Aunque la jueza definió, por ahora, mantener el arresto domiciliario, esto será sometido a consideración del Tribunal de Apelaciones dos veces. Esto se debe a que la Fiscalía que encabeza Sabrina Flores había apelado el primer fallo de Odriozola que disponía el arresto domiciliario —ocurrido el 20 de abril— y este martes apeló la nueva decisión de mantener la medida pese a los incumplimientos denunciados. El tribunal por el momento no se expidió.
Moisés Martínez fue condenado a 12 años de cárcel por haber matado a su padre tras una infancia llena de abusos hacia él y sus hermanas. La jueza Odriozola entendió que no se se dan las condiciones necesarias para aplicar el artículo 36 del Código Penal (homicidio liberatorio). Tras el fallo, el acusado cambió de defensa y asumió Rey junto a Echetto e Ivana Messano, quienes apelaron la sentencia.
¿Por qué está en domiciliaria pese a estar condenado?
La ley establece que todos somos inocentes hasta que se demuestre lo contrario y que el estado de inocencia se destruye ante una condena firme. La condena contra Martínez no está firme y fue apelada. Por lo tanto, debe seguir siendo tratado como inocente.
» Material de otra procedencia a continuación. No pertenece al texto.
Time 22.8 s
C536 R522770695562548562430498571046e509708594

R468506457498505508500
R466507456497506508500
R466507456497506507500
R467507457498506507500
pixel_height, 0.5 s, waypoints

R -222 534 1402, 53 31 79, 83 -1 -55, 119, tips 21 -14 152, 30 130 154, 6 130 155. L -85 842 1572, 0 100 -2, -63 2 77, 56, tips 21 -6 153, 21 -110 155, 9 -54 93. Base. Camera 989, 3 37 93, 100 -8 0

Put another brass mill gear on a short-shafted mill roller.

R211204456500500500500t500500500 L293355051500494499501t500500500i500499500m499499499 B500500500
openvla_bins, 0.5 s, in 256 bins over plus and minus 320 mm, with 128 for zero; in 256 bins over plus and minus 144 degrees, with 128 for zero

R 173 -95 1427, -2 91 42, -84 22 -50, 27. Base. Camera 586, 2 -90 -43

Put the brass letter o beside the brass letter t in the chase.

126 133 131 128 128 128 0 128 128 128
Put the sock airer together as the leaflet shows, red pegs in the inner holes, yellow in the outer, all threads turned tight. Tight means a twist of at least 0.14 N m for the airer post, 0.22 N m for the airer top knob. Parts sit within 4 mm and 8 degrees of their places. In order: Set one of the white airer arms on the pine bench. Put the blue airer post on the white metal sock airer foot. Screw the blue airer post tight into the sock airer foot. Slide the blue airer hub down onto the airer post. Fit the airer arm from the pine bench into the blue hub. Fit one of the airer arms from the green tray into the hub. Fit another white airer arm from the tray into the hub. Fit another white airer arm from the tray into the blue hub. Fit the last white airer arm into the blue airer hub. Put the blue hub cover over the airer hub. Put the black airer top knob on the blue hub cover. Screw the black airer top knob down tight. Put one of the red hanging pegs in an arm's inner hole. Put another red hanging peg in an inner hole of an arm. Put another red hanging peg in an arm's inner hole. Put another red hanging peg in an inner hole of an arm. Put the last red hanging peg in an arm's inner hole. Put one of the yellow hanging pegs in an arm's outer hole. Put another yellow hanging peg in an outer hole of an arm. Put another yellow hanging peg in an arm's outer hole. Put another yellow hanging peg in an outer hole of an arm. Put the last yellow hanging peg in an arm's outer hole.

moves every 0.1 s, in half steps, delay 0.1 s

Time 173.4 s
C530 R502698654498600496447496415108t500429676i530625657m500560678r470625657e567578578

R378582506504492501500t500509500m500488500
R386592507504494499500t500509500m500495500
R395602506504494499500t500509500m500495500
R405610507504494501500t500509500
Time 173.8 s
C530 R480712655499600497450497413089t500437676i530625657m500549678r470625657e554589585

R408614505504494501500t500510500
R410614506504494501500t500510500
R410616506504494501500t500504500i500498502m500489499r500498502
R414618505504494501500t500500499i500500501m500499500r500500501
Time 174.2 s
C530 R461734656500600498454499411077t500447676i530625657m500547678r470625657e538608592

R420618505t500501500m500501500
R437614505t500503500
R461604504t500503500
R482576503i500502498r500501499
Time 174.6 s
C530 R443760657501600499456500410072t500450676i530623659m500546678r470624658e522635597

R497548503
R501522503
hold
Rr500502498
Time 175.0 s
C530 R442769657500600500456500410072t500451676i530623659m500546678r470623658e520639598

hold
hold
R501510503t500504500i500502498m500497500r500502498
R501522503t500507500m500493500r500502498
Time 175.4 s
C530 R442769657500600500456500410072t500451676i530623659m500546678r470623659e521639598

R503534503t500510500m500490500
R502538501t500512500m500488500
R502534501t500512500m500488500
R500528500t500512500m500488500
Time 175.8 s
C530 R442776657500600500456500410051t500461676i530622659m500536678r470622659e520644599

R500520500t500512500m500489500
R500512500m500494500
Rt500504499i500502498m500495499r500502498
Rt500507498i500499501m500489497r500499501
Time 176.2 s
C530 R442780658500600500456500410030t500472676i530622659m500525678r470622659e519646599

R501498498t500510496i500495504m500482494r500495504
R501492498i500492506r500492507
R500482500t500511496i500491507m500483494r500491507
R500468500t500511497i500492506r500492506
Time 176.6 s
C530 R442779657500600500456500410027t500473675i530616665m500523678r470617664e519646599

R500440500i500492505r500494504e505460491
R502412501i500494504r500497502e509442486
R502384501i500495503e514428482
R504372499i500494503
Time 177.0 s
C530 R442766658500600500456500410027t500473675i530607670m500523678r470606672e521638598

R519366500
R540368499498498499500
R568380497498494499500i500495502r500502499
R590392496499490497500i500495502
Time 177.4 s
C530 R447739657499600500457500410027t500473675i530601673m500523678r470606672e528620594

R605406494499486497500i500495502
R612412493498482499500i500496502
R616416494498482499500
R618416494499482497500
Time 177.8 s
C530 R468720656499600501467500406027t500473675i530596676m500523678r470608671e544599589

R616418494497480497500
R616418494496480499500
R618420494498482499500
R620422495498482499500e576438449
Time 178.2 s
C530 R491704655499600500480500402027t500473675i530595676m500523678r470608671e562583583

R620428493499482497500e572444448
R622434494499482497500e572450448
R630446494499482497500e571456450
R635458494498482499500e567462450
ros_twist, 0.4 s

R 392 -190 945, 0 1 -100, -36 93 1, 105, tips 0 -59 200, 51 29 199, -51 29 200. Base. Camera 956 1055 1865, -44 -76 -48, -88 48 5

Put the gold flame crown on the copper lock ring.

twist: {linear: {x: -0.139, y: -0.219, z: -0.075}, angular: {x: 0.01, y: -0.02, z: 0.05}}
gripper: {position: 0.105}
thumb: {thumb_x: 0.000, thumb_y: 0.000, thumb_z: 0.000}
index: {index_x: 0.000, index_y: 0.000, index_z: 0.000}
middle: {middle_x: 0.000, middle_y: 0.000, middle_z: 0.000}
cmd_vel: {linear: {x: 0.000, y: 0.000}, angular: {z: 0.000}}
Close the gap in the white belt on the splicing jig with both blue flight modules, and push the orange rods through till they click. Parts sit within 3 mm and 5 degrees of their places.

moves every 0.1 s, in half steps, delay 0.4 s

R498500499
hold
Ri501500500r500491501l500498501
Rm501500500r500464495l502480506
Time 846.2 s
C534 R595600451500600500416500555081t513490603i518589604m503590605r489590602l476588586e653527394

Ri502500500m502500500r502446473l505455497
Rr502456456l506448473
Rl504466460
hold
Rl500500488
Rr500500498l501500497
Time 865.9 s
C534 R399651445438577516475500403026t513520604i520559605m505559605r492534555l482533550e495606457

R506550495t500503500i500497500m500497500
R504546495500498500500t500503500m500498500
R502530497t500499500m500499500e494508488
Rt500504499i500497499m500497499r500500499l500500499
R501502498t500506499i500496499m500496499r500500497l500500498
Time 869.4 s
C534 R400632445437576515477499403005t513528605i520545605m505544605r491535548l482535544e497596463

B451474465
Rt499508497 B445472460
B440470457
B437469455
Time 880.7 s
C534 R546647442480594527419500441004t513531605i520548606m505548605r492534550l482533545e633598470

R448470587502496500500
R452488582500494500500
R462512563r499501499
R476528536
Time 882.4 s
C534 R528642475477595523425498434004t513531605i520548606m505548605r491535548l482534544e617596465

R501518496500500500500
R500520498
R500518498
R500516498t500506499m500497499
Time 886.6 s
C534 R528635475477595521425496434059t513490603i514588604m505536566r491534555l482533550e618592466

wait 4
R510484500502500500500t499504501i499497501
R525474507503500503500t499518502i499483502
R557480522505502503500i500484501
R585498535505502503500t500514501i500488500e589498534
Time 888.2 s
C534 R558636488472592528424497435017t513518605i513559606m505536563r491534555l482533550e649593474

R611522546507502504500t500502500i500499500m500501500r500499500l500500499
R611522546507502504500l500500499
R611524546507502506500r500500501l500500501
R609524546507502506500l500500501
Antes había ido a la cárcel porque el Código del Proceso Penal prevé que los imputados que no tengan condena firme pueden ser sujetos a medidas cautelares (entre ellas la prisión preventiva) cuando su libertad implique un riesgo para la causa. Inicialmente, la Fiscalía había pedido esta medida porque de cualquier otra manera él podría entorpecer la causa: existía la posibilidad de que interfiriera en las declaraciones de sus hermanas, que serían testigos claves en el juicio. También alegaron que existía riesgo de que buscara fugarse. Pero este riesgo, dijeron sus abogados y aceptó la Justicia, cesaron y pueden ser contenidos con un arresto domiciliario.
Reserva
El nuevo Código del Proceso Penal prevé que todas las audiencias judiciales a partir de la imputación serán públicas. Así lo fue el caso Moisés durante todo el proceso. La audiencia del martes fue declarada reservada a pedido de la defensa. Se solicitó alegando que se tratarían detalles de la situación de la salud mental del condenado y eventuales diagnósticos, lo que tiene que ver con su esfera más íntima y ameritaba privacidad. Todos los documentos relativos a esto —pericias e informes médicos— se separarán del expediente (se formará una pieza) y esa parte será reservada para el público.